Objective: Iron is associated with the pathogenesis of chronic kidney disease (CKD). Activation of mineralocorticoid receptor signaling is implicated in CKD; however, a link between iron and mineralocorticoid receptor signaling in CKD remains unknown. We have previously shown that long-term dietary iron restriction leads to increased sodium and decreased potassium excretions in the rat urine. Herein, we investigated the effect of iron restriction on renal damage and mineralocorticoid receptor signaling in a rat model of CKD.

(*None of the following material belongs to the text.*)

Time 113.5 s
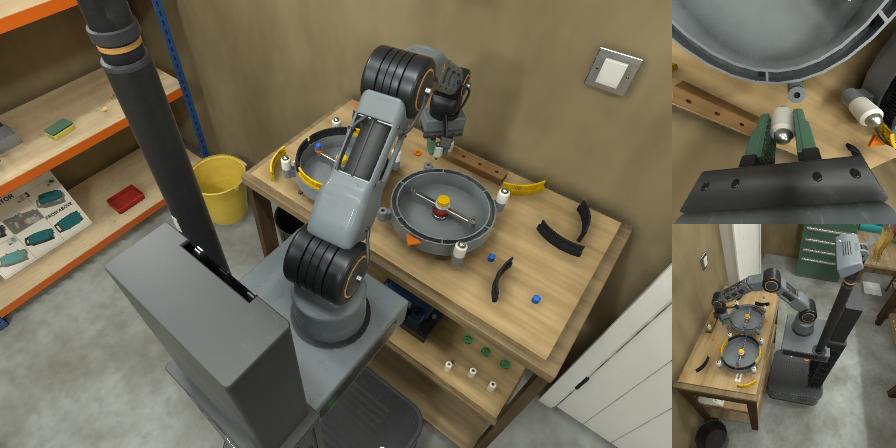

Methods: CKD was induced by 5/6 nephrectomy in Sprague-Dawley rats. CKD rats were divided into untreated and dietary iron-restricted groups.
Results: CKD rats exhibited proteinuria, glomerulosclerosis, tubulointerstitinal damage, and podocyte injury. In contrast, these changes were attenuated by 16 weeks of iron-restricted diet. Consistent with these findings, iron restriction suppressed increased gene expression of collagen type III, transforming growth factor-β, CD68, and tumor necrosis factor-α in the CKD kidney. Importantly, increased expression of nuclear mineralocorticoid receptor and SGK1, a key downstream effector of mineralocorticoid receptor signaling, in the CKD kidney was markedly attenuated by iron restriction. Of interest, expression of cellular iron transport proteins, transferrin receptor 1, and divalent metal transporter 1 was increased in the CKD renal tubules, along with increased iron accumulation, superoxide production, and urinary iron excretion. CKD rats also developed hypertension, although iron restriction suppressed the development of hypertension.
Conclusion: Taken together, these data uncover a novel effect of iron restriction on renal damage and hypertension through the inhibition of renal mineralocorticoid receptor signaling.